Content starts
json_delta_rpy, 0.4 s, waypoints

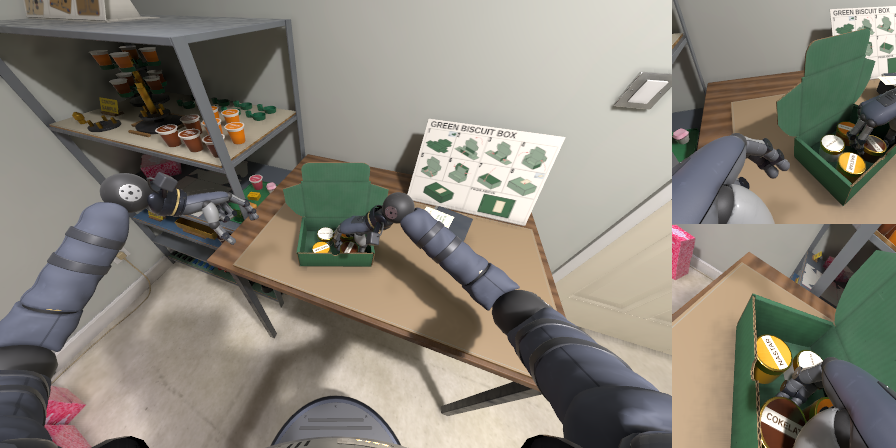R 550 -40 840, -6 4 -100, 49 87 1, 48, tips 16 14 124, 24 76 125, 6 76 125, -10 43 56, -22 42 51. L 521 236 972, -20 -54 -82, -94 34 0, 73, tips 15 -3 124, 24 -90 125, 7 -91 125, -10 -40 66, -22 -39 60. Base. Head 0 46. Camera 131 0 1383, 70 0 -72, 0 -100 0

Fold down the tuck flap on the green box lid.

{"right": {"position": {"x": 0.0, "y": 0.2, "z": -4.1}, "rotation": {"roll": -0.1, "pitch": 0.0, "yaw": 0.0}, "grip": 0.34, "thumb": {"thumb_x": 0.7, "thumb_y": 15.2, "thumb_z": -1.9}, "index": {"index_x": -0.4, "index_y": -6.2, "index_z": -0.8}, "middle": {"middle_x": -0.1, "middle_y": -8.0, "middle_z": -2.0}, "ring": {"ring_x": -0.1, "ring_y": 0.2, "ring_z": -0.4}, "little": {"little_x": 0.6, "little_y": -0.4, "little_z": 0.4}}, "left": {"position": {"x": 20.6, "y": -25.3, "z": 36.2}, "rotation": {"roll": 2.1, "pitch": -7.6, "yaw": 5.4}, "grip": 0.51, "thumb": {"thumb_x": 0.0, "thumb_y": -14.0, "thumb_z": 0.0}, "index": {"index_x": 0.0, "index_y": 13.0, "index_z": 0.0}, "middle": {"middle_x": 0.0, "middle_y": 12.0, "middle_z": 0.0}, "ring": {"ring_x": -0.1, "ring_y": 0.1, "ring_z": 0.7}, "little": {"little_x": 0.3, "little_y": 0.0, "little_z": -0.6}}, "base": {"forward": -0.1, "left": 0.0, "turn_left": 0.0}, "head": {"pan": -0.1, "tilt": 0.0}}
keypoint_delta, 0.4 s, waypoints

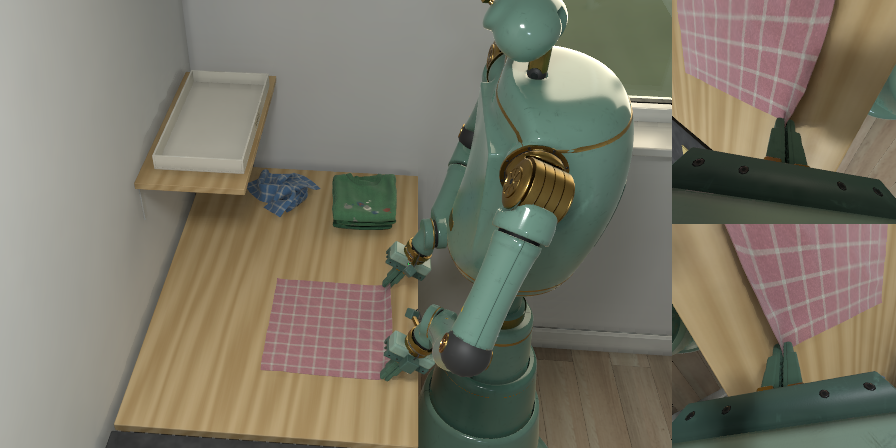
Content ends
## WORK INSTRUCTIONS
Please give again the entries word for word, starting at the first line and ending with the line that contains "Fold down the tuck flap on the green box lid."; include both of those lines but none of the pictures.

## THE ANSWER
json_delta_rpy, 0.4 s, waypoints

R 550 -40 840, -6 4 -100, 49 87 1, 48, tips 16 14 124, 24 76 125, 6 76 125, -10 43 56, -22 42 51. L 521 236 972, -20 -54 -82, -94 34 0, 73, tips 15 -3 124, 24 -90 125, 7 -91 125, -10 -40 66, -22 -39 60. Base. Head 0 46. Camera 131 0 1383, 70 0 -72, 0 -100 0

Fold down the tuck flap on the green box lid.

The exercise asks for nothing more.